Known-groups validity
To evaluate known-groups validity of the PROMIS-Deaf Profile measures, we divided our study participants into approximate quartiles, based first on their Global Health-Mental scores and based second on their Global Health-Physical scores. Via analysis of variance (ANOVA), we then compared the PROMIS-Deaf Profile domain-specific measure scores (i.e., Anger, Anxiety, Depression, Fatigue, Social Isolation, Social Support, Communication Health, ELCE) of participants with the lowest quartile Global Health-Mental scores (i.e., raw scores from 4 to 12) vs. those with the highest quartile Global Health-Mental scores (i.e., raw scores from 16 to 20). We conducted a similar set of ANOVA-based PROMIS-Deaf Profile measure score comparisons between participants with the lowest quartile Global Health-Physical scores (raw scores 4 to 13) vs. those with the highest quartile Global Health-Physical scores (raw scores 17 to 20). For all of these comparisons, we hypothesized that study participants with high quartile Global Health status (i.e., better overall mental or physical health) would have, on average, better PROMIS-Deaf Profile domain-specific health status than those with low quartile Global Health status (i.e., worse overall mental or physical health).

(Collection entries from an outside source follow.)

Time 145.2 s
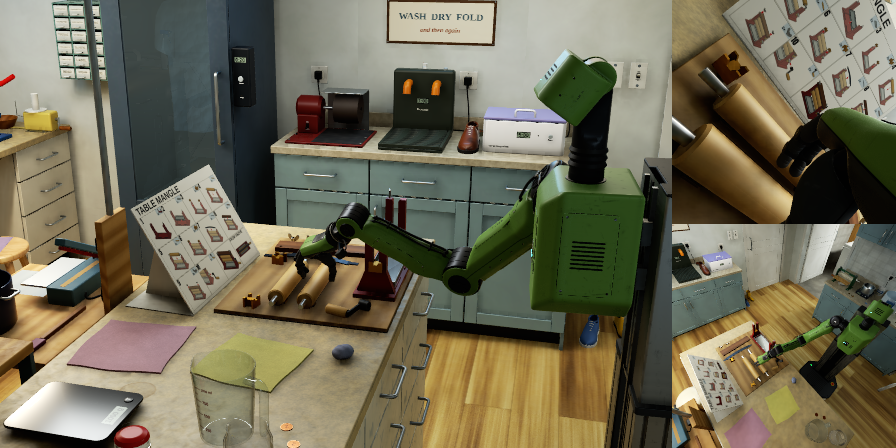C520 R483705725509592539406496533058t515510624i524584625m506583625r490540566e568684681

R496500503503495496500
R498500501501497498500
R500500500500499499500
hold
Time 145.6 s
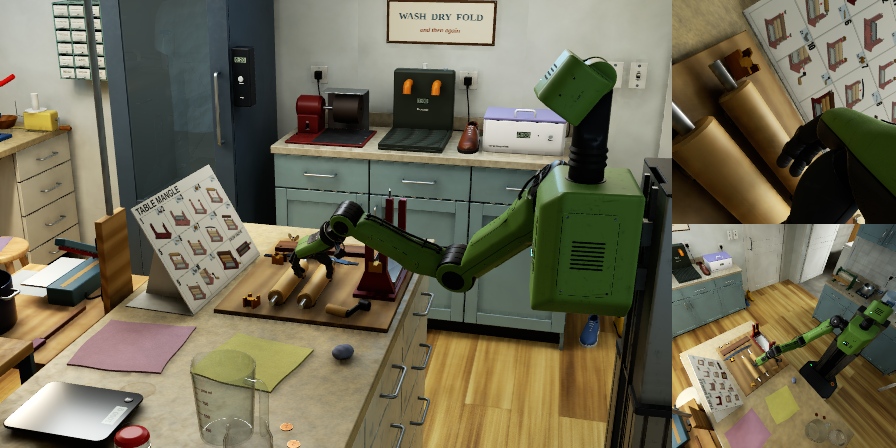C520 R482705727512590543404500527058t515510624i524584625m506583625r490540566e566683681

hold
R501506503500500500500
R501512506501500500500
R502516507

Finally, we compared all PROMIS-Deaf Profile measure scores of our study participants by select demographic (i.e., age, gender, level of education, race/ethnicity, preferred language) and clinical variables (current hearing level, functional hearing status, when hearing loss occurred, if hearing loss is clinical/non-clinical, if family background includes DHH members). For all ANOVAs, we used an F test p value < 0.05 to indicate statistically significant group differences, and we calculated Cohen’s D values to report group mean difference-based effect sizes. We conducted these ANOVA validity analyses in IBM SPSS (version 25) [18].
Sample size requirements
We determined our study’s required sample size on the basis of it being large enough to conduct (a) robust unidimensional CFA analyses, (b) two-levels-per-factor DIF studies, and, as required, (c) accurate estimation of new IRT item parameters, from which individual participant scores could be estimated. For CFA analyses and GRM-based IRT parameter estimation, sample size recommendations range from N = 200 to 1000 (ref) or a minimum of 5 to 10 individuals per item. For DIF studies employing an IRT-based ability score estimate, a minimum sample size of N = 500, with a minimum of n = 200 participants per factor level within each DIF factor tested, is required [28, 29]. Therefore, we required a minimum n = 500 ASL-Only Subsample study participants and a minimum n = 200 ASL + English Subsample study participants to appropriately conduct our planned item presentation method DIF analyses. If this initial DIF study (i.e., ASL-Only vs. ASL + English) were to indicate meaningful item presentation method DIF impact, we would need to be prepared to proceed with PROMIS-Deaf Profile measure development using distinct ASL-Only- and ASL + English-specific samples. For our additional DIF studies, we anticipated our obtained sample would allow us to compare study participants by age (≤40 years vs. > 40 years), education (≤ high school degree vs. > high school degree), and gender (male vs. female).